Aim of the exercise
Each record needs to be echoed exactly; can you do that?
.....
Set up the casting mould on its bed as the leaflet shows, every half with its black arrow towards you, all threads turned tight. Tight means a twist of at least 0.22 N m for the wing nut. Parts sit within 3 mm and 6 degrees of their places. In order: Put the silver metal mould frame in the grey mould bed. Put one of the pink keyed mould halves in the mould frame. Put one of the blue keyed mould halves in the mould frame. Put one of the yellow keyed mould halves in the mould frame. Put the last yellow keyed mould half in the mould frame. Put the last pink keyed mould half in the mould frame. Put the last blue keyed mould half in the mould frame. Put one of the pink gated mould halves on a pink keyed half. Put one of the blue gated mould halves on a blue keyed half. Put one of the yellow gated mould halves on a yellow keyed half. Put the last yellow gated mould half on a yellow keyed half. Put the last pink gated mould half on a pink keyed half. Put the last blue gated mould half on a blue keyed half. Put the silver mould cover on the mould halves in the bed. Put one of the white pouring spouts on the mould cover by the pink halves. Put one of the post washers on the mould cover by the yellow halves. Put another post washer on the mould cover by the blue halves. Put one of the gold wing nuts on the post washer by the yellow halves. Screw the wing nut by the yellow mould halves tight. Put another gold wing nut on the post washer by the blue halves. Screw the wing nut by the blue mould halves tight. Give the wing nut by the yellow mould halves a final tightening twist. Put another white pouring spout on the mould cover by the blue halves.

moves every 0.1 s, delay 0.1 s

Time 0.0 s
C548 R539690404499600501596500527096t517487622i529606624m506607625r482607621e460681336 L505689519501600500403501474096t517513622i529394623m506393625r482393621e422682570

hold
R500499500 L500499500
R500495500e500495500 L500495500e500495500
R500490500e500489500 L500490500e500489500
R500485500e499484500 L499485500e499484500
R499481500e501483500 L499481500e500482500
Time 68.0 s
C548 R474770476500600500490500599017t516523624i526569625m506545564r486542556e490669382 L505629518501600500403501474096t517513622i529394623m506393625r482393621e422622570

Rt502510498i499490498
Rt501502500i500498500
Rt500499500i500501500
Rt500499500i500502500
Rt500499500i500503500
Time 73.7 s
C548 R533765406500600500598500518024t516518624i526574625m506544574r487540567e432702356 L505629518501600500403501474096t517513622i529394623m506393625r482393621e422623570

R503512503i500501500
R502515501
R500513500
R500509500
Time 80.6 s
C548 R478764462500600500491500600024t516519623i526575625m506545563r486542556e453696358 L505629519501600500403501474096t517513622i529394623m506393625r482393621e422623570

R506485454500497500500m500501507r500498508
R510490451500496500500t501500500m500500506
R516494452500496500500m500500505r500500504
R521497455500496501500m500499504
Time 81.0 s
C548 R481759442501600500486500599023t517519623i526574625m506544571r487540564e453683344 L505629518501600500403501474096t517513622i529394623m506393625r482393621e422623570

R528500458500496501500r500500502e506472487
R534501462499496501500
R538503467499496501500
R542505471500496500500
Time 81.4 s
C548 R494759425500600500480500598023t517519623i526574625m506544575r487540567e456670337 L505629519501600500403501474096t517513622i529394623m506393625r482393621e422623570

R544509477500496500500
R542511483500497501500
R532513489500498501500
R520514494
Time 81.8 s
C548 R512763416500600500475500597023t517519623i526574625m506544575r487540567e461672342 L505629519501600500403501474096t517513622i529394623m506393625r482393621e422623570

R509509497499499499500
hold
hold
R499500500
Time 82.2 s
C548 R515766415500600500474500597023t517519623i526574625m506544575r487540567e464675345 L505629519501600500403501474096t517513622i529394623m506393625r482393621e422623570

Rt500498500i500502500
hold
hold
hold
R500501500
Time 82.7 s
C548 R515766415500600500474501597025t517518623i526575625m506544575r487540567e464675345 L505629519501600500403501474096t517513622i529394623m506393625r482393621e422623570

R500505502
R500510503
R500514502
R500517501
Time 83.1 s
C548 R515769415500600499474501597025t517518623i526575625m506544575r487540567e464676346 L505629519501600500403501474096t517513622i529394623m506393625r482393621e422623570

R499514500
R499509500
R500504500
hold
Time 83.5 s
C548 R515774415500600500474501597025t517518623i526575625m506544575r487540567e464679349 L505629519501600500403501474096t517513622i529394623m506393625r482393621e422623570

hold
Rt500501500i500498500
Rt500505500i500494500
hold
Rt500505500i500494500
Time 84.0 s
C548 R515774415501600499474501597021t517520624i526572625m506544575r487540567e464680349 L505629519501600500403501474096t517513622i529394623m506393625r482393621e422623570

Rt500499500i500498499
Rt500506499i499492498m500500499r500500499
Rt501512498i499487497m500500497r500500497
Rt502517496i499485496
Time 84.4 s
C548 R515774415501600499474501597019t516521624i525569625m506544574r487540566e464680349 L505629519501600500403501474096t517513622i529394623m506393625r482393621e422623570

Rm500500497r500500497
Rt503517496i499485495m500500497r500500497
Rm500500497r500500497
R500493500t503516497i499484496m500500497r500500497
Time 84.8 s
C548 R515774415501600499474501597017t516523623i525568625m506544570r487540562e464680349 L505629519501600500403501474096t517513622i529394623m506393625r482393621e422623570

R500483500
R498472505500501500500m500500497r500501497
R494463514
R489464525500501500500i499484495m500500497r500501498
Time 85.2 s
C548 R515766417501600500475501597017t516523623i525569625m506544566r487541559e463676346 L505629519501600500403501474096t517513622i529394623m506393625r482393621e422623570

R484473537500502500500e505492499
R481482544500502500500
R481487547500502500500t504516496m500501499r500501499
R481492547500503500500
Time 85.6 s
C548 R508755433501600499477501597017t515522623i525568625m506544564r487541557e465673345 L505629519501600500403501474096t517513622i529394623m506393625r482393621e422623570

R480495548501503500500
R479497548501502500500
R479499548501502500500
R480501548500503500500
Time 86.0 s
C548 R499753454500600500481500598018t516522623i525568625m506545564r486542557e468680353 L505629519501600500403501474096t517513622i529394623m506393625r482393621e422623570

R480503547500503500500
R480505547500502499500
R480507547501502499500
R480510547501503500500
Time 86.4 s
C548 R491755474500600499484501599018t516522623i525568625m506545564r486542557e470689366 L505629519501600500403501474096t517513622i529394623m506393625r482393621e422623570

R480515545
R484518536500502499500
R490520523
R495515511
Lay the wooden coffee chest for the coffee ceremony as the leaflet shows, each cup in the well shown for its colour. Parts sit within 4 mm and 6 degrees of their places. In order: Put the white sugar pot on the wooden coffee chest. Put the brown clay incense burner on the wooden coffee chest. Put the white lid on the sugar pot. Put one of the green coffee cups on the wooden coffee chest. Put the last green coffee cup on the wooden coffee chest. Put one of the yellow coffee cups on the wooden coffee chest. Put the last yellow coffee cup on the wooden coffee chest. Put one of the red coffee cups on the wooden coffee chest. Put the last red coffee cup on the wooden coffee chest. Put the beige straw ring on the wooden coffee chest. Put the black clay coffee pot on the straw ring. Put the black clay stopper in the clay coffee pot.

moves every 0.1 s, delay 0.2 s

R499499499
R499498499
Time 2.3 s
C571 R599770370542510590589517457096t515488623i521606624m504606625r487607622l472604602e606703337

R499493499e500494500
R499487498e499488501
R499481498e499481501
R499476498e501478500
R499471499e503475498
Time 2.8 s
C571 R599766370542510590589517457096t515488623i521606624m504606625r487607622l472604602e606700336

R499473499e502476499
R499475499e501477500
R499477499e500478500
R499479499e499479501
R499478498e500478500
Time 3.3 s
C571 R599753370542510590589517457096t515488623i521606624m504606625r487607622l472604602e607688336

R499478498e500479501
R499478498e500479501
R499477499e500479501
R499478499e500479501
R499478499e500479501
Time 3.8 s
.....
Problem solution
Set up the casting mould on its bed as the leaflet shows, every half with its black arrow towards you, all threads turned tight. Tight means a twist of at least 0.22 N m for the wing nut. Parts sit within 3 mm and 6 degrees of their places. In order: Put the silver metal mould frame in the grey mould bed. Put one of the pink keyed mould halves in the mould frame. Put one of the blue keyed mould halves in the mould frame. Put one of the yellow keyed mould halves in the mould frame. Put the last yellow keyed mould half in the mould frame. Put the last pink keyed mould half in the mould frame. Put the last blue keyed mould half in the mould frame. Put one of the pink gated mould halves on a pink keyed half. Put one of the blue gated mould halves on a blue keyed half. Put one of the yellow gated mould halves on a yellow keyed half. Put the last yellow gated mould half on a yellow keyed half. Put the last pink gated mould half on a pink keyed half. Put the last blue gated mould half on a blue keyed half. Put the silver mould cover on the mould halves in the bed. Put one of the white pouring spouts on the mould cover by the pink halves. Put one of the post washers on the mould cover by the yellow halves. Put another post washer on the mould cover by the blue halves. Put one of the gold wing nuts on the post washer by the yellow halves. Screw the wing nut by the yellow mould halves tight. Put another gold wing nut on the post washer by the blue halves. Screw the wing nut by the blue mould halves tight. Give the wing nut by the yellow mould halves a final tightening twist. Put another white pouring spout on the mould cover by the blue halves.

moves every 0.1 s, delay 0.1 s

Time 0.0 s
C548 R539690404499600501596500527096t517487622i529606624m506607625r482607621e460681336 L505689519501600500403501474096t517513622i529394623m506393625r482393621e422682570

hold
R500499500 L500499500
R500495500e500495500 L500495500e500495500
R500490500e500489500 L500490500e500489500
R500485500e499484500 L499485500e499484500
R499481500e501483500 L499481500e500482500
Time 68.0 s
C548 R474770476500600500490500599017t516523624i526569625m506545564r486542556e490669382 L505629518501600500403501474096t517513622i529394623m506393625r482393621e422622570

Rt502510498i499490498
Rt501502500i500498500
Rt500499500i500501500
Rt500499500i500502500
Rt500499500i500503500
Time 73.7 s
C548 R533765406500600500598500518024t516518624i526574625m506544574r487540567e432702356 L505629518501600500403501474096t517513622i529394623m506393625r482393621e422623570

R503512503i500501500
R502515501
R500513500
R500509500
Time 80.6 s
C548 R478764462500600500491500600024t516519623i526575625m506545563r486542556e453696358 L505629519501600500403501474096t517513622i529394623m506393625r482393621e422623570

R506485454500497500500m500501507r500498508
R510490451500496500500t501500500m500500506
R516494452500496500500m500500505r500500504
R521497455500496501500m500499504
Time 81.0 s
C548 R481759442501600500486500599023t517519623i526574625m506544571r487540564e453683344 L505629518501600500403501474096t517513622i529394623m506393625r482393621e422623570

R528500458500496501500r500500502e506472487
R534501462499496501500
R538503467499496501500
R542505471500496500500
Time 81.4 s
C548 R494759425500600500480500598023t517519623i526574625m506544575r487540567e456670337 L505629519501600500403501474096t517513622i529394623m506393625r482393621e422623570

R544509477500496500500
R542511483500497501500
R532513489500498501500
R520514494
Time 81.8 s
C548 R512763416500600500475500597023t517519623i526574625m506544575r487540567e461672342 L505629519501600500403501474096t517513622i529394623m506393625r482393621e422623570

R509509497499499499500
hold
hold
R499500500
Time 82.2 s
C548 R515766415500600500474500597023t517519623i526574625m506544575r487540567e464675345 L505629519501600500403501474096t517513622i529394623m506393625r482393621e422623570

Rt500498500i500502500
hold
hold
hold
R500501500
Time 82.7 s
C548 R515766415500600500474501597025t517518623i526575625m506544575r487540567e464675345 L505629519501600500403501474096t517513622i529394623m506393625r482393621e422623570

R500505502
R500510503
R500514502
R500517501
Time 83.1 s
C548 R515769415500600499474501597025t517518623i526575625m506544575r487540567e464676346 L505629519501600500403501474096t517513622i529394623m506393625r482393621e422623570

R499514500
R499509500
R500504500
hold
Time 83.5 s
C548 R515774415500600500474501597025t517518623i526575625m506544575r487540567e464679349 L505629519501600500403501474096t517513622i529394623m506393625r482393621e422623570

hold
Rt500501500i500498500
Rt500505500i500494500
hold
Rt500505500i500494500
Time 84.0 s
C548 R515774415501600499474501597021t517520624i526572625m506544575r487540567e464680349 L505629519501600500403501474096t517513622i529394623m506393625r482393621e422623570

Rt500499500i500498499
Rt500506499i499492498m500500499r500500499
Rt501512498i499487497m500500497r500500497
Rt502517496i499485496
Time 84.4 s
C548 R515774415501600499474501597019t516521624i525569625m506544574r487540566e464680349 L505629519501600500403501474096t517513622i529394623m506393625r482393621e422623570

Rm500500497r500500497
Rt503517496i499485495m500500497r500500497
Rm500500497r500500497
R500493500t503516497i499484496m500500497r500500497
Time 84.8 s
C548 R515774415501600499474501597017t516523623i525568625m506544570r487540562e464680349 L505629519501600500403501474096t517513622i529394623m506393625r482393621e422623570

R500483500
R498472505500501500500m500500497r500501497
R494463514
R489464525500501500500i499484495m500500497r500501498
Time 85.2 s
C548 R515766417501600500475501597017t516523623i525569625m506544566r487541559e463676346 L505629519501600500403501474096t517513622i529394623m506393625r482393621e422623570

R484473537500502500500e505492499
R481482544500502500500
R481487547500502500500t504516496m500501499r500501499
R481492547500503500500
Time 85.6 s
C548 R508755433501600499477501597017t515522623i525568625m506544564r487541557e465673345 L505629519501600500403501474096t517513622i529394623m506393625r482393621e422623570

R480495548501503500500
R479497548501502500500
R479499548501502500500
R480501548500503500500
Time 86.0 s
C548 R499753454500600500481500598018t516522623i525568625m506545564r486542557e468680353 L505629519501600500403501474096t517513622i529394623m506393625r482393621e422623570

R480503547500503500500
R480505547500502499500
R480507547501502499500
R480510547501503500500
Time 86.4 s
C548 R491755474500600499484501599018t516522623i525568625m506545564r486542557e470689366 L505629519501600500403501474096t517513622i529394623m506393625r482393621e422623570

R480515545
R484518536500502499500
R490520523
R495515511
Lay the wooden coffee chest for the coffee ceremony as the leaflet shows, each cup in the well shown for its colour. Parts sit within 4 mm and 6 degrees of their places. In order: Put the white sugar pot on the wooden coffee chest. Put the brown clay incense burner on the wooden coffee chest. Put the white lid on the sugar pot. Put one of the green coffee cups on the wooden coffee chest. Put the last green coffee cup on the wooden coffee chest. Put one of the yellow coffee cups on the wooden coffee chest. Put the last yellow coffee cup on the wooden coffee chest. Put one of the red coffee cups on the wooden coffee chest. Put the last red coffee cup on the wooden coffee chest. Put the beige straw ring on the wooden coffee chest. Put the black clay coffee pot on the straw ring. Put the black clay stopper in the clay coffee pot.

moves every 0.1 s, delay 0.2 s

R499499499
R499498499
Time 2.3 s
C571 R599770370542510590589517457096t515488623i521606624m504606625r487607622l472604602e606703337

R499493499e500494500
R499487498e499488501
R499481498e499481501
R499476498e501478500
R499471499e503475498
Time 2.8 s
C571 R599766370542510590589517457096t515488623i521606624m504606625r487607622l472604602e606700336

R499473499e502476499
R499475499e501477500
R499477499e500478500
R499479499e499479501
R499478498e500478500
Time 3.3 s
C571 R599753370542510590589517457096t515488623i521606624m504606625r487607622l472604602e607688336

R499478498e500479501
R499478498e500479501
R499477499e500479501
R499478499e500479501
R499478499e500479501
Time 3.8 s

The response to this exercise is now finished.